KPK dan Tjahjo Kumolo Saling Lempar soal Nasib 75 Pegawai yang Tak Lolos Tes ASN

UU KPK hasil revisi, UU 19/2019, telah mengamanatkan pegawai KPK beralih status menjadi ASN. Alih status pegawai KPK menjadi ASN wajib dilaksanakan maksimal 2 tahun sejak UU 19/2019 berlaku pada 17 Oktober 2019.
Sebagai dampak ketentuan tersebut, KPK memproses alih status pegawai menjadi ASN. Salah satunya dengan melaksanakan asesmen tes wawasan kebangsaan (TWK) terhadap 1.351 pegawai KPK. Hasilnya, 75 pegawai tak lolos.
KPK menyatakan, nasib 75 pegawai yang tak lolos tes ASN ditentukan usai berkoordinasi dengan KemenPANRB dan BKN.
"Selama belum ada penjelasan dari KemenPAN RB dan BKN, KPK tidak akan memberhentikan 75 pegawai yang dinyatakan tidak memenuhi syarat," ujar Sekjen KPK, Cahya Harefa, dalam konferensi pers di Gedung Merah Putih, Jakarta, pada Rabu (5/5).
Cahya pun menepis kabar pegawai KPK yang tak lolos tes TWK ASN akan dipecat.

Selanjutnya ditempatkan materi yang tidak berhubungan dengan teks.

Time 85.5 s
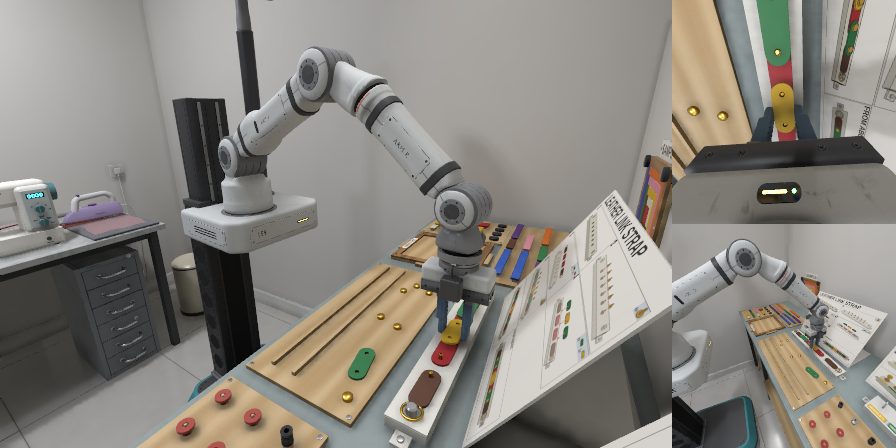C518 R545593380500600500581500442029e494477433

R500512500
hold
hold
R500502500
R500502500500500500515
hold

"Perlu kami tegaskan bahwa KPK sampai saat ini tidak pernah menyatakan melakukan pemecatan terhadap pegawai yang dinyatakan tidak memenuhi syarat sampai dengan keputusan lebih lanjut sesuai dengan perundang-undangan terkait ASN," jelasnya.
Namun, dikonfirmasi terpisah, MenPANRB, Tjahjo Kumolo, menyatakan keputusan nasib 75 pegawai tersebut merupakan kewenangan KPK.

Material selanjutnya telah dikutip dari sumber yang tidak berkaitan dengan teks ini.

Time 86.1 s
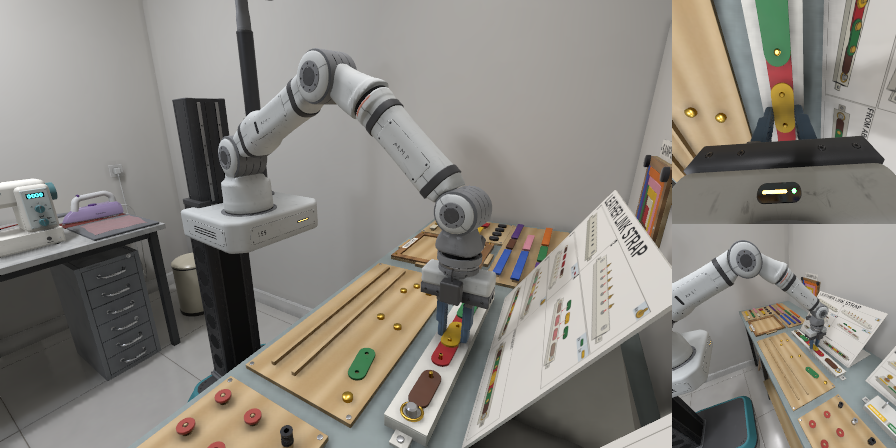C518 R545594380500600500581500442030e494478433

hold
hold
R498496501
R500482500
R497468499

"Ini kan intern rumah tangga KPK," ujar Tjahjo kepada wartawan.
Tjahjo menegaskan KemenPANRB tak ikut dalam proses TWK tersebut, lantaran rangkaian tes dilakukan KPK bekerja sama dengan BKN.
Setelah hasil TWK diserahkan BKN, kata Tjahjo, seharusnya KPK bisa menentukan nasib para pegawai yang tak lolos.
Ia heran mengapa kini KPK seolah menyerahkan nasib para pegawai tersebut kepada KemenPANRB.
"Hasil diserahkan ke pimpinan KPK, ya, sudah selesai. Kok dikembalikan ke KemenPANRB, dasar haknya apa," kata Tjahjo mempertanyakan.